Крапива пошел бы на дело вместе с «тимуровцами». Но что будет, если их поймают? Тогда команда спасателей человечества – Денис, Ренат, Алена, Пес – останется без него. И они не справятся.

Вся эта аппаратура не стоила такого риска.

– Раз вы мне сообщили только сейчас, то имейте в виду – у меня дела. Я не могу вот так взять и сорваться.

– Ты что, баба? – сказал Тимур-большой. – Обиделся? Прям как лох.

– Сам ты лох, – отозвался Крапива, хотя понимал, что может отхватить за это.

Тимура-большой сжал кулаки.

– Может, ты и не стукач, – сказал он, – но точно сдулся. – Тимур сплюнул на пол подъезда прямо у порога. – В любом случае нам в деле такие, как ты, только мешать будут. Ты – лох, Крапива. Так и запиши.

Он подхватил гитару и скрылся в глубине подъезда.

Вторник 10 мая и ночь на среду 11 мая 1994 года

Одно дело, когда хорошую музыку слушаешь только ты. Другое, когда она доступна всем.

Если уж ты напоролся на потрясающую песню, то твоя святая обязанность – сделать ее достоянием общественности.

Микрорайон 7А состоял из однотипных дворов, будто размноженных под копирку. Дома в форме буквы «Г» образовывали квадрат с двумя выходами – практически питерские дворы-колодцы, только пониже и пошире.

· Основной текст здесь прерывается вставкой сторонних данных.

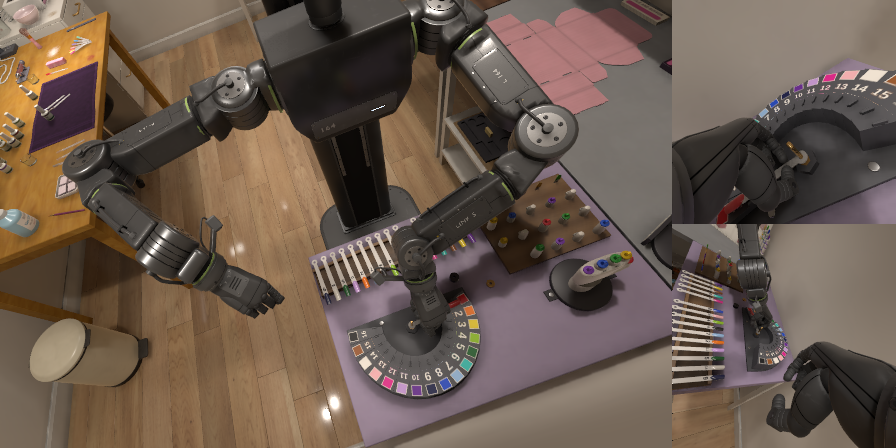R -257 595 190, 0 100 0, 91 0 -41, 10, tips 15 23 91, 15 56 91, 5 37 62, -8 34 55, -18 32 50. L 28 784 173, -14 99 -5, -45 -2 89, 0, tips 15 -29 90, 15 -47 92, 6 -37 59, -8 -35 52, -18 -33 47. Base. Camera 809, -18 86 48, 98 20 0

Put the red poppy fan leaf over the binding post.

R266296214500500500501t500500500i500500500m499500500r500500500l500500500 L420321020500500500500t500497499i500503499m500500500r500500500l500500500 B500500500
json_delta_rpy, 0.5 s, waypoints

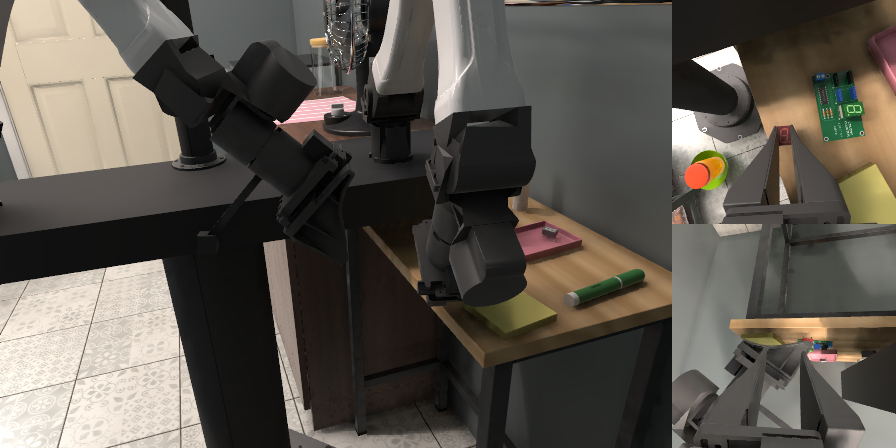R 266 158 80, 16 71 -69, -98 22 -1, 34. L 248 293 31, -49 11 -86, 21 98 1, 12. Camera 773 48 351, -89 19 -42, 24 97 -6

И акустика там была что надо, если ты решил поставить свою колонку S50 на балкон и порадовать соседей новым шлягером.

А новым шлягером в сезоне «весна-лето 94» был Газманов. «Полем-полем-полем свежий ветер пролетел. Полем свежий ветер, я давно его хотел», «Есаул, есаул, что ж ты бросил коня, пристрелить не поднялась рука». И наконец, главный хит – «Эскадрон моих мыслей шальных, ни решеток ему, ни преград».

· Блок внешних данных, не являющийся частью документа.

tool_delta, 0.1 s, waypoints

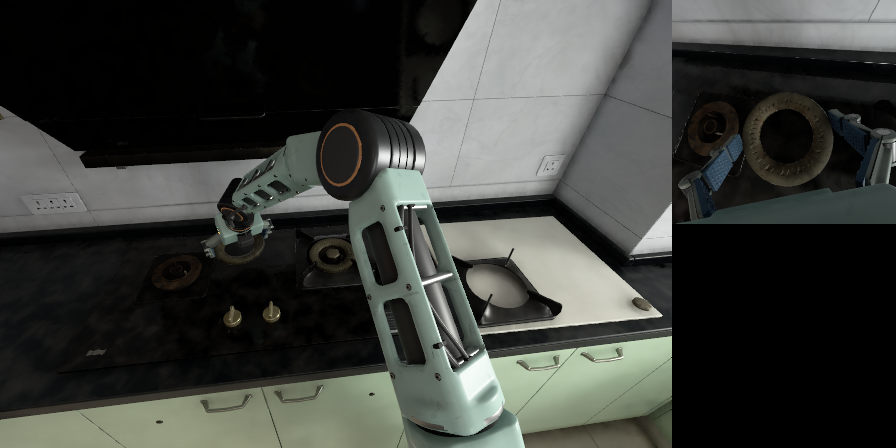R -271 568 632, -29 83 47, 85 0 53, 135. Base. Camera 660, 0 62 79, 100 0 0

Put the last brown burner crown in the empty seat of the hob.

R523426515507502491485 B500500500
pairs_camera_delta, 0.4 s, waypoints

Эти песни были настолько схожими, что пусти их на реверсе (если такая функция имелась в вашем магнитофоне) то никто бы и не заметил разницы.

К счастью, в культуре Стража Врат не существовало понятия музыки, и он не мог поведать о Газманове всей галактике.

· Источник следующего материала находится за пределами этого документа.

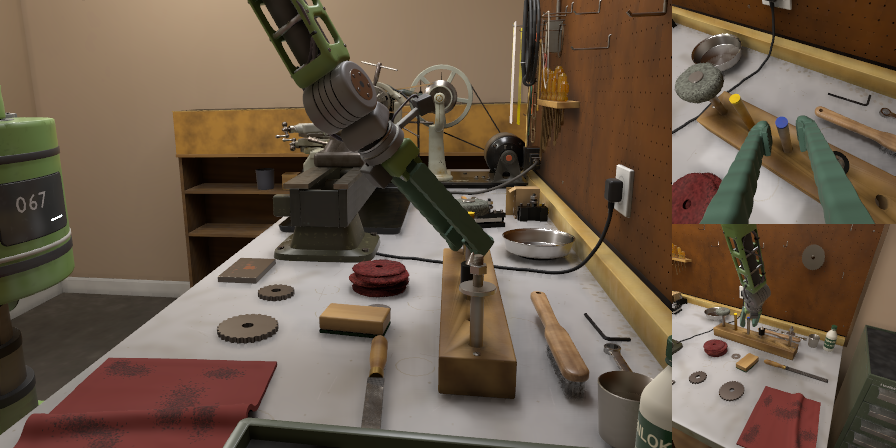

О музыке он узнавал прямо сейчас, разглядывая свежую афишу группы «Комбинация». Группа собиралась дать концерт как раз в том недостроенном здании, куда каждую ночь приходили пришельцы, собравшиеся захватить Землю и поработить человечество.

Это не могло быть просто совпадением.

Объявление повесили поздним вечером, а концерт «Комбинации» должен был состояться в это воскресенье. Времени оставалось совсем немного.

Пока пес разглядывал объявление, пожилые дамы на лавке разглядывали его.

Чтобы не привлекать к себе внимания, Страж Врат почесался задней лапой, немного погрыз переднюю, словно выкусывая блох, извинился и пошел в сторону стройки.

С тех пор как он был тут в последний раз, здание преобразилось. Больше внутри, чем снаружи. Было уже далеко за полночь, а вокруг все еще сновали грузовые машины. У мешков с цементом курили люди.

В таком столпотворении никто не обратил внимание на пса, который обошел дом вокруг и нырнул в окно.

В нескольких местах работали сварочные аппараты, и в их свете он заметил на вершине центральной лестницы всю троицу во главе с Сидоровичем. За их спинами был тот самый зал, где пришельцы собирались в предыдущие ночи.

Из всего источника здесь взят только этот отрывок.